Addiction to XML is a symptom of a severe case of binaphobia.
Treatment
The binaphobic wakes in the night terrified he has written a program to create a
binary format and now for some reason he cannot read the data. What can be done
to reassure the binaphobic?
- Use industry standard protocols and well tested libraries to read and write the
data. Then at worst you will be missing a field. You are then no worse off than
had you done the whole thing in text.
- Remind him, "When was the last time anyone lost a serialised object because
of bugs in readObject or writeObject?"
- Use the proper debugging tools to study your binary format files. You would not
use NOTEPAD to modify an MS Word document, so why do you think it the
appropriate tool to examine and edit a binary format document. Use a binary
format editor/inspector. Programmers have no fear of the binary TCP/IP format,
because they use proper tools to examine the bits in the packets, rather than
trying to analyse them with NOTEPAD.
- If you invent a new binary format, get different people to write the reader,
writer, verifier, and inspector/editor. That will help iron out inconsistencies
or ambiguities in the format specification, and cross check each others’

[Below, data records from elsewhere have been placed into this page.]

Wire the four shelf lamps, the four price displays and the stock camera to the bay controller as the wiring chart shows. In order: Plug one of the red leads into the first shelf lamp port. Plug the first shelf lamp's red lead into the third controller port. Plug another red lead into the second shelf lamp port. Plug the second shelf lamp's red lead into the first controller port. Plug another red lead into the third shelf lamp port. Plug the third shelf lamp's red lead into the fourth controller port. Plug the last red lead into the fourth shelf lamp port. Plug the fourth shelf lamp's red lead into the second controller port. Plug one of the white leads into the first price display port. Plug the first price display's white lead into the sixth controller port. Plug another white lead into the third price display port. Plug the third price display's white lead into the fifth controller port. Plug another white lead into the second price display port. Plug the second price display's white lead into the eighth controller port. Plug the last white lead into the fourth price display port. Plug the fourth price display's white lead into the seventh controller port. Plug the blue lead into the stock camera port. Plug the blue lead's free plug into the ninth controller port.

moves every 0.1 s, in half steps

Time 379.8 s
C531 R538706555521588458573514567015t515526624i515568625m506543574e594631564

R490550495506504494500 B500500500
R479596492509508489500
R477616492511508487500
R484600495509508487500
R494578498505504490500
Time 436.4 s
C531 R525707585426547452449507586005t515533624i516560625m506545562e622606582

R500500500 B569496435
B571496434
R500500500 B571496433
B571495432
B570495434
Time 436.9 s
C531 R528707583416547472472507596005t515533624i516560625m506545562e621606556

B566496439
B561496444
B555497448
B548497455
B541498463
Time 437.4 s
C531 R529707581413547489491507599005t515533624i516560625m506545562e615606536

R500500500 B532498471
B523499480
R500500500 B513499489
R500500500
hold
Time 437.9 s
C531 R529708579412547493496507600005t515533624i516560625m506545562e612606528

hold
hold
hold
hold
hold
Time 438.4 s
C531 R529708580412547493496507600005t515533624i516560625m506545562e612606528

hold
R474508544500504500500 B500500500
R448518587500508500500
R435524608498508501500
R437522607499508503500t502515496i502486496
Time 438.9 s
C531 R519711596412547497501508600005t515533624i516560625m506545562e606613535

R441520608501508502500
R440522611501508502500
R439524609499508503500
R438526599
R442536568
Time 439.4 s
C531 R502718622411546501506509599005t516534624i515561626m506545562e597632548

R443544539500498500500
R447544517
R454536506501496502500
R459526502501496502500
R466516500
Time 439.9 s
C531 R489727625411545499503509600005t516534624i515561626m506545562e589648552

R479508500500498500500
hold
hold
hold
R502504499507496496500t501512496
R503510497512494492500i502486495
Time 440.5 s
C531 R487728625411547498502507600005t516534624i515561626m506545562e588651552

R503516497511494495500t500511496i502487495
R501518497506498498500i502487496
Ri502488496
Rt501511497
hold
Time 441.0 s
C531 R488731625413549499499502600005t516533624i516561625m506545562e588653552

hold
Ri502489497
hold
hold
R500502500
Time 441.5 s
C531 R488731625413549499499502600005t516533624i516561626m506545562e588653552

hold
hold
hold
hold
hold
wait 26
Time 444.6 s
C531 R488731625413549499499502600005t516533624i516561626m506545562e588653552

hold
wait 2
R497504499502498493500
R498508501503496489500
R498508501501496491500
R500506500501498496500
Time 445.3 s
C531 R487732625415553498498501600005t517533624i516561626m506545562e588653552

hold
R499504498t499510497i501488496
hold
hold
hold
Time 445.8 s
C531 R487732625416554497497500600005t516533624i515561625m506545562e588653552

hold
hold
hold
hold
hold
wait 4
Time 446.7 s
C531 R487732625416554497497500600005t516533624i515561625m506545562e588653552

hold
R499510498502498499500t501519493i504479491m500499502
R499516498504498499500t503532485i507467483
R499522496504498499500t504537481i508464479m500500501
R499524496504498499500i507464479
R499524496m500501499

work. Then get lots of other people to use it. The more people using it, the
less likely a bug will slip through unnoticed.
- Remind him that bugs in properly tested programs are rare. Errors in text files
prepared with NOTEPAD are extremely common. He is like the fool who sits in his
car in the garage with the motor running to avoid being hit by lightning.
- Let the binaphobic use a binary editor. He imagines somehow it will be harder to
use that Notepad. He imagines that it will force him to fiddle bits with hex
notation. He has no idea that a modern binary editor is like a spreadsheet with
the formulas locked that validates each field as you entered it.